King County Asks Federal Court to Stay Litigation in Anti-Terrorism Bus Advertisement Dispute; Opposition Filed

Seattle, Washington (October 29, 2013) — In a strange twist to a prominent free speech case, King County, Washington, filed a motion last week for a stay in litigation over the King County transit authorities refusal to run an anti-terrorism advertisement on its public transit buses.  The advertisement, which was sponsored by prominent human rights advocates Pamela Geller, Robert Spencer, and their organization, the American Freedom Defense Initiative (AFDI), displayed photographs of global terrorists from the FBI’s most wanted list, most of whom have Muslim names or are wanted for terrorist acts that were committed in the name of Islam.  King County allegedly denied the advertisement because it feared that it would be offensive to local Muslims. 
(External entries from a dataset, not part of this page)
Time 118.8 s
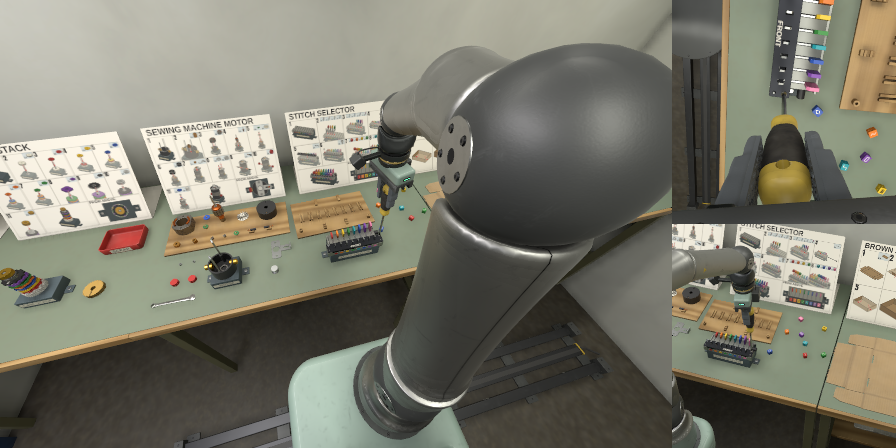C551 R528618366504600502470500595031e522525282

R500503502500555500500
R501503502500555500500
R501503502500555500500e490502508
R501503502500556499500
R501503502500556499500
Oddly, King County only asked for the stay to take effect after the court rules on the plaintiffs’ motion for preliminary injunction, which asks the federal court to force the County to run the advertisements during the pendency of the litigation.  

On October 7, the American Freedom Law Center (AFLC), a national, nonprofit Judeo-Christian law firm, filed a federal civil rights lawsuit in the United States District Court for the Western District of Washington at Seattle on behalf of Geller, Spencer, and AFDI, challenging the speech restriction on constitutional grounds.  As part of its lawsuit, AFLC filed the motion for a preliminary injunction on October 9.

On October 27, AFLC filed an opposition to King County’s motion for a stay, arguing that the request is substantively deficient and therefore should be denied.  In addition, AFLC argued that staying the litigation would prolong King County’s unconstitutional speech restriction against Geller, Spencer, and AFDI.

David Yerushalmi, AFLC Co-Founder and Senior Counsel, commented: “Government violation of constitutional rights is neither trite nor compensable.  Indeed, the Supreme Court has long held that the loss of First Amendment freedoms, for even minimal periods of time, unquestionably constitutes irreparable injury.  Here, King County has no intent to resolve the grave constitutional claims in this case through the normal course of litigation; instead, it would rather file baseless motions in an effort to maintain its ongoing degradation of the First Amendment.”